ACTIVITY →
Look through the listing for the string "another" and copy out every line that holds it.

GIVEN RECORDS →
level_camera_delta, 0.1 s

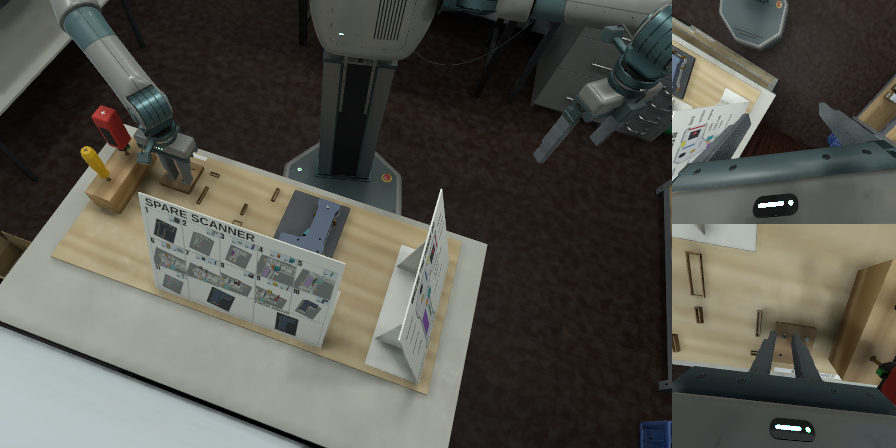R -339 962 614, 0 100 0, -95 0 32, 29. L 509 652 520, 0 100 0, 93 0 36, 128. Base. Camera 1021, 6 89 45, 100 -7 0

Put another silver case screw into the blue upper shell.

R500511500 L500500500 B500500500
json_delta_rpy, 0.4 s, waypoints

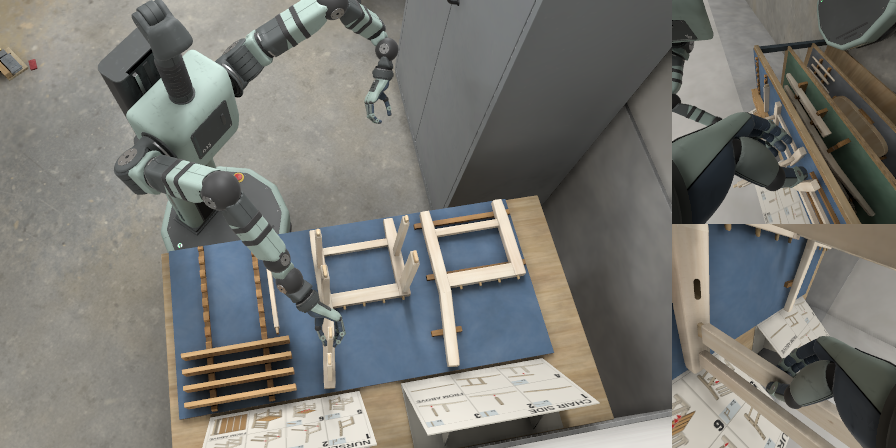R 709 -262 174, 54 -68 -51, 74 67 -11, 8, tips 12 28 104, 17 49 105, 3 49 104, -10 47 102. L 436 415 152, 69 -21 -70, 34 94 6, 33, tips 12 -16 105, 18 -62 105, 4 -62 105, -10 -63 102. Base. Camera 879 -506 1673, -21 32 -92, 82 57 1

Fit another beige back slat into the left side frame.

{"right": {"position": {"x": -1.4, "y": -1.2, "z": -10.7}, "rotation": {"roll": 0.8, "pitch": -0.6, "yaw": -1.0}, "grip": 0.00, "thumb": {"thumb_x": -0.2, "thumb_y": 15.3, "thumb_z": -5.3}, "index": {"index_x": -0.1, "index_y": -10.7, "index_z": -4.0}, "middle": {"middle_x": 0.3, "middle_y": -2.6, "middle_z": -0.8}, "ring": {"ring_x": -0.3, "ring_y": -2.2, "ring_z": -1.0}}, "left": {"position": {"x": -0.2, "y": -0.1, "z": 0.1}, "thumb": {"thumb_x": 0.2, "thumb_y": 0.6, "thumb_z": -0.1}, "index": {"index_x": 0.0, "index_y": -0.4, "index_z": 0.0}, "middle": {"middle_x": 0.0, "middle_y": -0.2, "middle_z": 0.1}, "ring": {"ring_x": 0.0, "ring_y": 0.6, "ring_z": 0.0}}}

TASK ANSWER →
Put another silver case screw into the blue upper shell.
Fit another beige back slat into the left side frame.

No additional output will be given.